With at least a dozen officers assigned to the case, Greater Manchester Police need to get on with it. A leisurely investigat­ion would not just be a diversion of resources that could be deployed elsewhere. It may allow Ms Rayner to avoid answering difficult questions on these matters, perhaps even until after the general election.

A similar point relates to any potential investigat­ion by HMRC into Ms Rayner’s affairs. Tax officials do not routinely make public when they have launched such an inquiry. There is a justificat­ion for this, since the result could well be that all tax owed was indeed paid. Given the complexity of the tax system, such judgments are not always clear-cut.

Such secrecy is more problemati­c when HMRC does require a settlement. Last year, Nadhim Zahawi was sacked from his role as Conservati­ve Party chairman by Rishi Sunak, after the Prime Minister’s ethics adviser found that he had committed a serious breach of the ministeria­l code over his taxes. It had emerged that he had settled a multi-million pound bill with HMRC when he was chancellor.

Should the public not be informed in such situations, especially when it concerns a senior politician? They are, after all, responsibl­e for setting taxation policy for the rest of us. The question comes into even sharper focus given Labour’s fierce denunciati­on of “tax dodgers”. In the party’s eyes, this too often seems to include not just those who break the law by evading tax, but people who use perfectly legitimate means to minimise their tax bill.

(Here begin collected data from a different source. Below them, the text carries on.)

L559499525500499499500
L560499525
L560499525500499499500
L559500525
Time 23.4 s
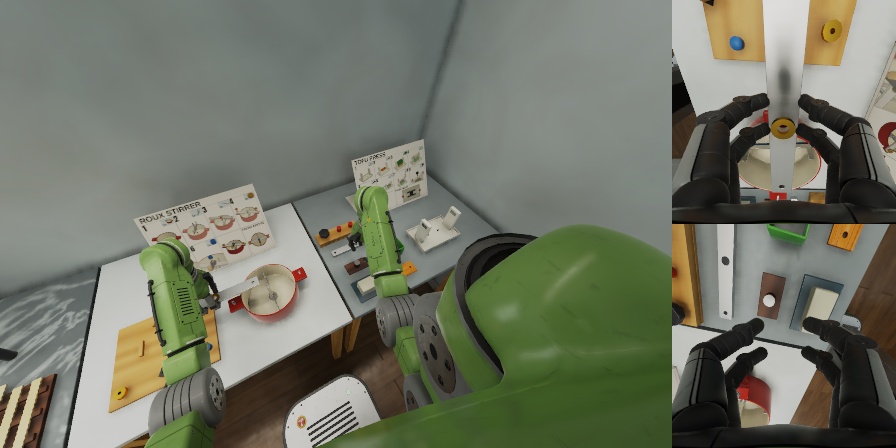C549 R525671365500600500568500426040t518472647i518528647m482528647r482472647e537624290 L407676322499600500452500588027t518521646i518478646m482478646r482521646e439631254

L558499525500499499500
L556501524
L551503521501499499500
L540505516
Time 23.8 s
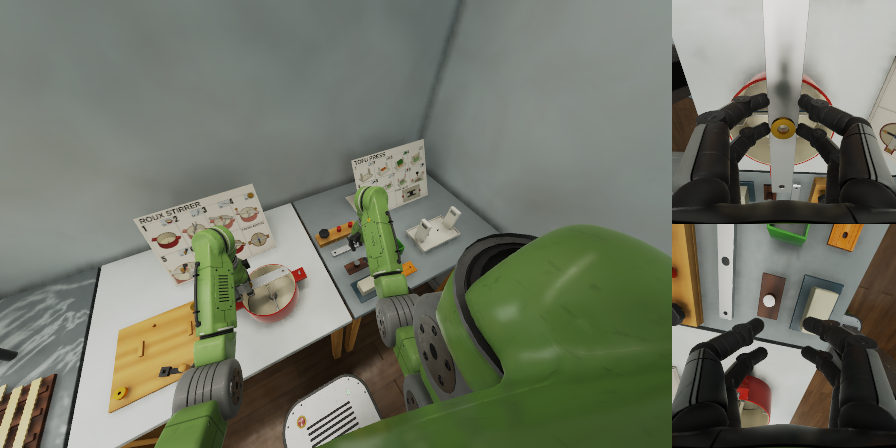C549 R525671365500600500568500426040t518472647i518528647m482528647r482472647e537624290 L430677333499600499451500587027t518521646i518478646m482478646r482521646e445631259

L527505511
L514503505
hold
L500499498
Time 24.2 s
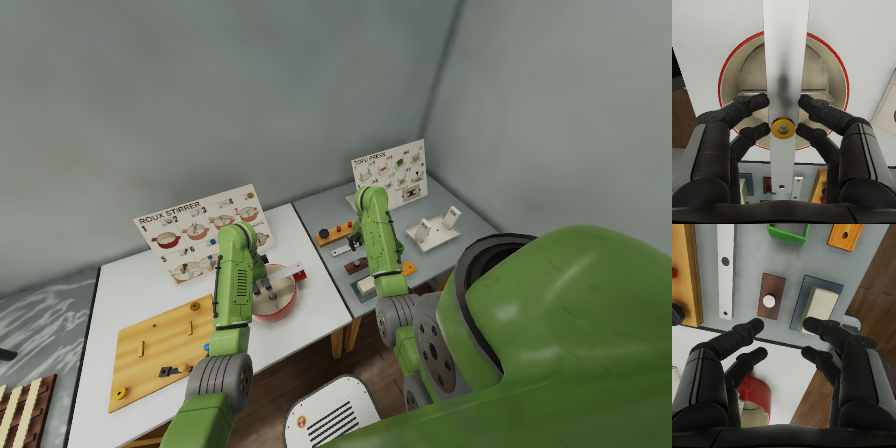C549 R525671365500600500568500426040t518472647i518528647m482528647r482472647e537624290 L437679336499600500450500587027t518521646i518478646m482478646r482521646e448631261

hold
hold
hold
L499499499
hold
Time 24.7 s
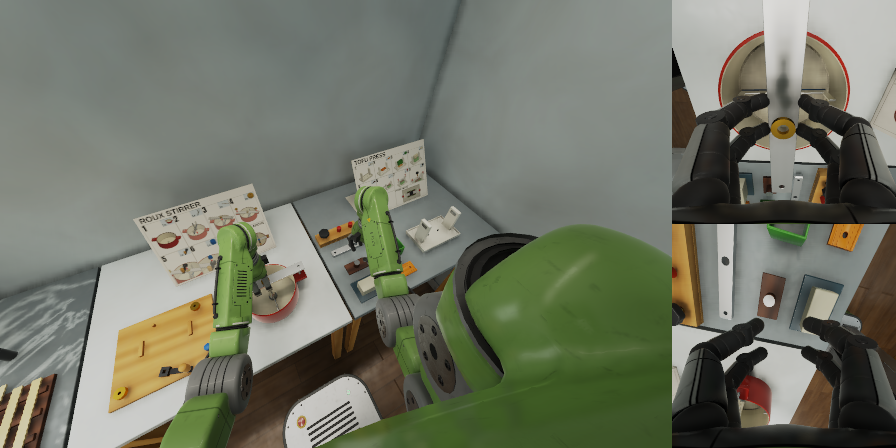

Yesterday it was reported that Labour had destroyed documents that could have revealed where Ms Rayner claimed to be living when she applied to be a parliament­ary candidate, which may have cast light on a separate allegation laid against her. But the public’s interest in this story is not going to go away, however many times Sir Keir Starmer might dismiss it as a “smear”. Voters would be better served by full transparen­cy, not least from Ms Rayner.